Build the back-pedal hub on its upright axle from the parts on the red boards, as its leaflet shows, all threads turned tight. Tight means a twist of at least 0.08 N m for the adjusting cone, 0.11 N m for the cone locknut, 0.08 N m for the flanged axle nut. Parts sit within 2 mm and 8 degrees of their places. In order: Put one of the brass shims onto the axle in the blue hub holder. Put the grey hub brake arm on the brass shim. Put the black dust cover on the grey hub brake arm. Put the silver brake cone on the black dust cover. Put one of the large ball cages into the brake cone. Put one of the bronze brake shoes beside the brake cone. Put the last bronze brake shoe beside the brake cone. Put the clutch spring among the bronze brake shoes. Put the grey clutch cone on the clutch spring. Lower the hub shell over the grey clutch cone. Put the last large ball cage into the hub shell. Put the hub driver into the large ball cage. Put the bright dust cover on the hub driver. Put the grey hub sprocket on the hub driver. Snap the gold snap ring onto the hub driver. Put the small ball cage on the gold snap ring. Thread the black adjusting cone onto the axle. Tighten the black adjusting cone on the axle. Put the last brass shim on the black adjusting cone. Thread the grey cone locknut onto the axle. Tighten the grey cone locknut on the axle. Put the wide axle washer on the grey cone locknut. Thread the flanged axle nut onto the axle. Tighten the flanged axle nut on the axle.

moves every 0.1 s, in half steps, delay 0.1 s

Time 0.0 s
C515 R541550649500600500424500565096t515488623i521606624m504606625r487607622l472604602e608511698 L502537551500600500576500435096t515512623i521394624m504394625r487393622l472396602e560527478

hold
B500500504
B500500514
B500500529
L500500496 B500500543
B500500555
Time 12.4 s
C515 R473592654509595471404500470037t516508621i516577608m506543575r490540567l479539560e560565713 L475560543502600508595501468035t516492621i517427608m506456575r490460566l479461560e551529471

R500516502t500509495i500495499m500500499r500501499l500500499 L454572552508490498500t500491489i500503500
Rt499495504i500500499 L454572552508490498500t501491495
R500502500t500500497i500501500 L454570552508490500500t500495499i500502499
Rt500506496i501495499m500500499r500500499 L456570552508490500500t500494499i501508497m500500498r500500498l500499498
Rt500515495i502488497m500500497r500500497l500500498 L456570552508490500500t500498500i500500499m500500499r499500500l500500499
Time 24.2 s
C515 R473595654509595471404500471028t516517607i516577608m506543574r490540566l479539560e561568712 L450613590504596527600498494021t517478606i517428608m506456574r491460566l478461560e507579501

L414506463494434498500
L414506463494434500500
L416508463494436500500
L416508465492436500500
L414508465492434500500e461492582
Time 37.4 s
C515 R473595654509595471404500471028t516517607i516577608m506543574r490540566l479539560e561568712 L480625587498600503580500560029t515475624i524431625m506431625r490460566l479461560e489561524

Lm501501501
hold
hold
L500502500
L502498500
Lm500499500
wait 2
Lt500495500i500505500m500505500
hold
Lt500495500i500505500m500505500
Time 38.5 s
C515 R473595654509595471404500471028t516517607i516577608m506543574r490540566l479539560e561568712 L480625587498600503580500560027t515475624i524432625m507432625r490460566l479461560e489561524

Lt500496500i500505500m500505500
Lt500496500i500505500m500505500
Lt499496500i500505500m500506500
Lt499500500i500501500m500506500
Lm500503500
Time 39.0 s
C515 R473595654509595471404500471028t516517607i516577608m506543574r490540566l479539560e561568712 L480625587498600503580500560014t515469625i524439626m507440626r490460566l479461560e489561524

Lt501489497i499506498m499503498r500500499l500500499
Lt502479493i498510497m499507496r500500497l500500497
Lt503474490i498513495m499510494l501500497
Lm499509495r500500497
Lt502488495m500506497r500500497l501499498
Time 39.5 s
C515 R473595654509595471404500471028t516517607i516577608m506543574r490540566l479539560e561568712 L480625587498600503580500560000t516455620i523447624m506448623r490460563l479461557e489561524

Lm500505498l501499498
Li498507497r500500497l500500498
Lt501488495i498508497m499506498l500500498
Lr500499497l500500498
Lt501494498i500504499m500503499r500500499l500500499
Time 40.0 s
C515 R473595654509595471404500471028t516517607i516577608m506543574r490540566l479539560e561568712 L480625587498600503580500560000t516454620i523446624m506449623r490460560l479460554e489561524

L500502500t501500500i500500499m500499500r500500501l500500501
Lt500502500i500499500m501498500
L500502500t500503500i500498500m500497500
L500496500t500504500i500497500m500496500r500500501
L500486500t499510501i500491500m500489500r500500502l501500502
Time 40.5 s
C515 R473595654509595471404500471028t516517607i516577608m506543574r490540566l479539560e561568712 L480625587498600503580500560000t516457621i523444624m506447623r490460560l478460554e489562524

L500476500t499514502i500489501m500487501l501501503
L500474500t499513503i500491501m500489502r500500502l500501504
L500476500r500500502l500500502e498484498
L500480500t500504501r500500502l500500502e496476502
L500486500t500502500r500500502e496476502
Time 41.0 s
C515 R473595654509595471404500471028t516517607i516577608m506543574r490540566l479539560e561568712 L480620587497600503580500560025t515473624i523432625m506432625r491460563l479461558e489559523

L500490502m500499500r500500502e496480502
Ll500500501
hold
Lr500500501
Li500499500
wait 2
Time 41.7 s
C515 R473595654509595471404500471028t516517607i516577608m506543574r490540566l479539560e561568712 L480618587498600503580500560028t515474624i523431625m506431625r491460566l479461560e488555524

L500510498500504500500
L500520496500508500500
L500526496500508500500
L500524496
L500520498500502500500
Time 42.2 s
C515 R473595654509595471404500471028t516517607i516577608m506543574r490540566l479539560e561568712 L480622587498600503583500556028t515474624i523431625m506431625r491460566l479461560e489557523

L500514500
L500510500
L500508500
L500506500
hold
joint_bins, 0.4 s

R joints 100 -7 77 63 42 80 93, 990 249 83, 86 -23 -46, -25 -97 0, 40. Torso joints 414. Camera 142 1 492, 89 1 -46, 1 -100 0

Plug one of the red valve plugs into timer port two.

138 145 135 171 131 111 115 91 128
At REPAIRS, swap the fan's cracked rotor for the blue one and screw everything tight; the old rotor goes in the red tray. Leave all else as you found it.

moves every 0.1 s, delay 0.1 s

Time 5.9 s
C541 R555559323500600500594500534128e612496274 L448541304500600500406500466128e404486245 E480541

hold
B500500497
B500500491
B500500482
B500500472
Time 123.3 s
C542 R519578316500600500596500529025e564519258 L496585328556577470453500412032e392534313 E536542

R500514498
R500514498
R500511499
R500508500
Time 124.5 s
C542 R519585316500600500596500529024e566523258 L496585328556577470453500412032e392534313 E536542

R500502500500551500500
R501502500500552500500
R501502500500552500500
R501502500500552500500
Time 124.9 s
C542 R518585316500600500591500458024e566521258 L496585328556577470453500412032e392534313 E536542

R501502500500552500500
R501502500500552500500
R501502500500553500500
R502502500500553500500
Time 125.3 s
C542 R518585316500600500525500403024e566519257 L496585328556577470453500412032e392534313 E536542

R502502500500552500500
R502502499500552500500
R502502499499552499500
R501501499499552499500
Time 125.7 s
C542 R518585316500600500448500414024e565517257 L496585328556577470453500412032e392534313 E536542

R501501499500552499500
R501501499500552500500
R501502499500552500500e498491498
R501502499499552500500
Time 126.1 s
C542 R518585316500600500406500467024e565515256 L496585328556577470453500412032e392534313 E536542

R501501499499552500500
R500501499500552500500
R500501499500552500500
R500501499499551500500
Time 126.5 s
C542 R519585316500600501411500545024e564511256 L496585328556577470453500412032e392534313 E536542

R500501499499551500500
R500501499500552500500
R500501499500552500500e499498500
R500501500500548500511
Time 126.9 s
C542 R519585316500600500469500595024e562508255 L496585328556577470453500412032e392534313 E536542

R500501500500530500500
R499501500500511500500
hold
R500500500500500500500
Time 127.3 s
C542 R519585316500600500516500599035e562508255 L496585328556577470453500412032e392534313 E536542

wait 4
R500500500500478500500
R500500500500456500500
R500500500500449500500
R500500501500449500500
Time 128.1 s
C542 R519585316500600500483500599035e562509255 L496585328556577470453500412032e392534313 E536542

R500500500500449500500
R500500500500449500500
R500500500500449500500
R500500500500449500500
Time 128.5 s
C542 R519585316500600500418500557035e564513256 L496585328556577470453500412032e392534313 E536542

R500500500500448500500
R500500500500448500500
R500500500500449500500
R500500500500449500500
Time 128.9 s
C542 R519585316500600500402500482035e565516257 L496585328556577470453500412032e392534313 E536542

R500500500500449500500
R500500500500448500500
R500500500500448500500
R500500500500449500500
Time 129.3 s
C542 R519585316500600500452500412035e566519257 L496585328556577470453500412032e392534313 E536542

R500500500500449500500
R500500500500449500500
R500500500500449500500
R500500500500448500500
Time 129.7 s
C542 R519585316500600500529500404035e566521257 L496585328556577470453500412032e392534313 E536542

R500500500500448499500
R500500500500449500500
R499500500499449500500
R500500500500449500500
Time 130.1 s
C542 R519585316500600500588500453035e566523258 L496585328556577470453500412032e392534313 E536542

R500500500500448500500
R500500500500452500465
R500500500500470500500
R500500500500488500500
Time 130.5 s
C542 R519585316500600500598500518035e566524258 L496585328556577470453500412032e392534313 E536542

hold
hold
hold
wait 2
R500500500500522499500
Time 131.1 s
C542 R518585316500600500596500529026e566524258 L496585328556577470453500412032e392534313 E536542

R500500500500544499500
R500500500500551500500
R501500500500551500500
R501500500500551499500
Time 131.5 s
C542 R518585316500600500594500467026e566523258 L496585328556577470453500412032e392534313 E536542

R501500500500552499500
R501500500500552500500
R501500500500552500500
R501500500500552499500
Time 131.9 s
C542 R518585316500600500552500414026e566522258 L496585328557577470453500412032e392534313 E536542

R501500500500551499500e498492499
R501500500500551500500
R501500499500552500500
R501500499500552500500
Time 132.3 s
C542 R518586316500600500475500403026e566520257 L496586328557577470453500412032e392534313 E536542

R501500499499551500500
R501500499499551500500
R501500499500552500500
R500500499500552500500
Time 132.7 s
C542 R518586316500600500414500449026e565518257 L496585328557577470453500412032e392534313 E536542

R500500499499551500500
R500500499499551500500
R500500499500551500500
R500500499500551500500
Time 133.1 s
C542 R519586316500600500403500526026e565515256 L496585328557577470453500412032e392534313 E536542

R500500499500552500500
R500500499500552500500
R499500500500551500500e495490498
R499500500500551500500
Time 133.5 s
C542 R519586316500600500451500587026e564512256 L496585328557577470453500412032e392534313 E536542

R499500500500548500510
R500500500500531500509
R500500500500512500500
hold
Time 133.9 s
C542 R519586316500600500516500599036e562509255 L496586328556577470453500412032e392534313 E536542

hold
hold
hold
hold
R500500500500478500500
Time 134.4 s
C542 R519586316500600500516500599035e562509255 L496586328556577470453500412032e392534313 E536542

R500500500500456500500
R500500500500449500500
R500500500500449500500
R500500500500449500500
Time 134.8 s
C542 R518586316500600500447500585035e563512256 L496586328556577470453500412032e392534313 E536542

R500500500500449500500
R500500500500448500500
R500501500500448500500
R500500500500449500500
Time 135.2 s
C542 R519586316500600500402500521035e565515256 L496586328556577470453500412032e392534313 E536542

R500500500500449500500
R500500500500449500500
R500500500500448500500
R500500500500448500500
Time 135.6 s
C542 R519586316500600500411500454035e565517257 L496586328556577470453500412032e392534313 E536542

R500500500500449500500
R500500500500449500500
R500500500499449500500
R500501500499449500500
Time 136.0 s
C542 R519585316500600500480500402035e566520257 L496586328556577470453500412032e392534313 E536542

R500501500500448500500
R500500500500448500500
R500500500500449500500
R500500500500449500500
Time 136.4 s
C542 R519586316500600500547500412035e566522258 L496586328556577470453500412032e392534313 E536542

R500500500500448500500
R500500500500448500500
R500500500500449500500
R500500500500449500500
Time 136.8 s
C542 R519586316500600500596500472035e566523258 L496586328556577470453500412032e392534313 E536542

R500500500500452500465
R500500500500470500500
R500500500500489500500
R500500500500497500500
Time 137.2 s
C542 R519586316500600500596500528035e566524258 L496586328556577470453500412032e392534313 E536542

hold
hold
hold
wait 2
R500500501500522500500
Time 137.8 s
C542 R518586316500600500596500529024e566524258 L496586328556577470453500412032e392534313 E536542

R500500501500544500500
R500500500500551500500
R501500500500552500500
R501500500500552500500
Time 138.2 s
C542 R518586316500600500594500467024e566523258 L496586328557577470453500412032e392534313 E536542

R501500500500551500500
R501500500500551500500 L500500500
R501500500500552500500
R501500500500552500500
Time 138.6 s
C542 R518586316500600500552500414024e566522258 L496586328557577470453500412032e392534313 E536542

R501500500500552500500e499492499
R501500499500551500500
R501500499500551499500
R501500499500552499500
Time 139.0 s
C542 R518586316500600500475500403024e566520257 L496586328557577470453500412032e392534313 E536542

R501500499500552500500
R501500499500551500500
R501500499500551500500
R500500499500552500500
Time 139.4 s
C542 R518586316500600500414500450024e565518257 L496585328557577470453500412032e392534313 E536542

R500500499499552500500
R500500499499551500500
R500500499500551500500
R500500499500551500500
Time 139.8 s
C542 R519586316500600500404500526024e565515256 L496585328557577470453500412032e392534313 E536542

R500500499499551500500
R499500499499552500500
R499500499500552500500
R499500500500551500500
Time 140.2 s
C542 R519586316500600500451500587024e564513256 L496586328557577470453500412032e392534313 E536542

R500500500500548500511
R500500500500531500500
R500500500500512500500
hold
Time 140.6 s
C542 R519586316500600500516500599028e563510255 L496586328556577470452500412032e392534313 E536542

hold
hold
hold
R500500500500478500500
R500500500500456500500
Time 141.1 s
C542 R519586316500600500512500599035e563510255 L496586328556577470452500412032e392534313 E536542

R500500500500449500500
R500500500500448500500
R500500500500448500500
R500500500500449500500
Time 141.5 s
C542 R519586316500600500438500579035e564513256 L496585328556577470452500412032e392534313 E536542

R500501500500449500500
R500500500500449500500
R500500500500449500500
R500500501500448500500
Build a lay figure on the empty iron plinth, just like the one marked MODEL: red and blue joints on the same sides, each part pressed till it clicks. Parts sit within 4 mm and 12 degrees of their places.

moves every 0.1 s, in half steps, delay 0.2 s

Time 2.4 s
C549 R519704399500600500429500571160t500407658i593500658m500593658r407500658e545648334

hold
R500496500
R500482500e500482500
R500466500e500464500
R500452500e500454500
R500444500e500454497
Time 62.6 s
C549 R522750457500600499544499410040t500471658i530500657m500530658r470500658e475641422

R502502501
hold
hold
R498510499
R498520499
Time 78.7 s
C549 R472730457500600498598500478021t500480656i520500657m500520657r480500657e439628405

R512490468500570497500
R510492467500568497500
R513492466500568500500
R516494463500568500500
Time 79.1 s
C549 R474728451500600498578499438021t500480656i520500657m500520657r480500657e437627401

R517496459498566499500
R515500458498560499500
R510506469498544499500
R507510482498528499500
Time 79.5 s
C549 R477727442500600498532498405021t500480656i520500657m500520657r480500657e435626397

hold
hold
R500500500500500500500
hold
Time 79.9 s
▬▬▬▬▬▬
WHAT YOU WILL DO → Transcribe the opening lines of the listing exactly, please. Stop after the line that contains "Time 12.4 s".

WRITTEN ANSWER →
Build the back-pedal hub on its upright axle from the parts on the red boards, as its leaflet shows, all threads turned tight. Tight means a twist of at least 0.08 N m for the adjusting cone, 0.11 N m for the cone locknut, 0.08 N m for the flanged axle nut. Parts sit within 2 mm and 8 degrees of their places. In order: Put one of the brass shims onto the axle in the blue hub holder. Put the grey hub brake arm on the brass shim. Put the black dust cover on the grey hub brake arm. Put the silver brake cone on the black dust cover. Put one of the large ball cages into the brake cone. Put one of the bronze brake shoes beside the brake cone. Put the last bronze brake shoe beside the brake cone. Put the clutch spring among the bronze brake shoes. Put the grey clutch cone on the clutch spring. Lower the hub shell over the grey clutch cone. Put the last large ball cage into the hub shell. Put the hub driver into the large ball cage. Put the bright dust cover on the hub driver. Put the grey hub sprocket on the hub driver. Snap the gold snap ring onto the hub driver. Put the small ball cage on the gold snap ring. Thread the black adjusting cone onto the axle. Tighten the black adjusting cone on the axle. Put the last brass shim on the black adjusting cone. Thread the grey cone locknut onto the axle. Tighten the grey cone locknut on the axle. Put the wide axle washer on the grey cone locknut. Thread the flanged axle nut onto the axle. Tighten the flanged axle nut on the axle.

moves every 0.1 s, in half steps, delay 0.1 s

Time 0.0 s
C515 R541550649500600500424500565096t515488623i521606624m504606625r487607622l472604602e608511698 L502537551500600500576500435096t515512623i521394624m504394625r487393622l472396602e560527478

hold
B500500504
B500500514
B500500529
L500500496 B500500543
B500500555
Time 12.4 s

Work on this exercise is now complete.